By then, pageant scholarships were paying Jamie's way through nearby Rowan University. DuPont recruited her before graduation, after she delivered a paper on diesel emissions to a professional conference in California. She credits pageants for turning her into an extrovert and developing her public speaking skills.

Before entering the workforce, though, Ginn decided to take another stab at Miss New Jersey. She won the talent and swimsuit competitions, but finished as first runner-up.

"I thought it was because my platform was 'offensive,' and that hurt me at my core," she says.

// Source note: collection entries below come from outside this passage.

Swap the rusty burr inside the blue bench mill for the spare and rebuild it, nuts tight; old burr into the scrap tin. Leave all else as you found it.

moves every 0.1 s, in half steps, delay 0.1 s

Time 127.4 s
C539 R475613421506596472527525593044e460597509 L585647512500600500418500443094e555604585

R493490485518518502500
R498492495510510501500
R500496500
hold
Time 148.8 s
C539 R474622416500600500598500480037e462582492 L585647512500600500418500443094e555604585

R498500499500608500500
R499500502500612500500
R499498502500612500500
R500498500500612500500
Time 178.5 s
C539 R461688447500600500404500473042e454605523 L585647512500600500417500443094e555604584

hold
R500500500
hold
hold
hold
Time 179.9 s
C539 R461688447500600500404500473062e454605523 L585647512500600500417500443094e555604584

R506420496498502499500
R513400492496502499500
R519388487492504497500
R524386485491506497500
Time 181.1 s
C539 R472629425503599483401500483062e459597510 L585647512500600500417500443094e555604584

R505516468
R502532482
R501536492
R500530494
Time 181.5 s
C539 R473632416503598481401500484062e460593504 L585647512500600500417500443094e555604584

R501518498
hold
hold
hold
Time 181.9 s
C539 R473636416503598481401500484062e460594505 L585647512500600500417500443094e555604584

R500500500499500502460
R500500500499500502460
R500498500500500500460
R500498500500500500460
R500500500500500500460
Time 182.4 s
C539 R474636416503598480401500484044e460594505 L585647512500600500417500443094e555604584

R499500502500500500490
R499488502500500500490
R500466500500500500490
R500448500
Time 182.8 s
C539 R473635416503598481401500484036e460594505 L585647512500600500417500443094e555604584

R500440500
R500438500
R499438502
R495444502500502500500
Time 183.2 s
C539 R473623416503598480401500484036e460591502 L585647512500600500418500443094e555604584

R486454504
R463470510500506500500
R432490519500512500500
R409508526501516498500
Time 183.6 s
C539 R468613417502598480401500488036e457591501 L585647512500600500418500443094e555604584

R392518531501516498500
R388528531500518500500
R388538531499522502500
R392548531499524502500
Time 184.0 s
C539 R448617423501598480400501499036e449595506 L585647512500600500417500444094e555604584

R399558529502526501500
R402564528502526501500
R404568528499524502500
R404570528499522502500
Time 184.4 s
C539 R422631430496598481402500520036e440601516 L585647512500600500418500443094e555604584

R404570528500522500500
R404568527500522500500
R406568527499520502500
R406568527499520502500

She was done with pageants.

Making the Grade

Flat-out competition to be the most beautiful girl might seem petty and superficial, but the undeclared contests to be the smartest are far more ruthless, Ginn knew.

She had always been a good student, a self-described math geek whose father made no secret of his desire to someday have a doctor in the family. Dance was Jamie's true passion. Her parents had decorated her room like a studio, with a wall of mirrors, Hollywood lights and a ballet barre to practice on.

In the eighth grade, she got the highest GPA in the class. The girl who came in second belonged to the "prettiest, most popular crowd." She played field hockey, and the entire team decided that Jamie Ginn was now their collective enemy.

Whenever she walked into a classroom, Ginn remembers, she would see the letters "JSMD" scrawled on the blackboard. The same thing appeared on spirit buttons the field hockey team began sporting. Finally, a friend explained the shorthand: Jamie Slut Must Die.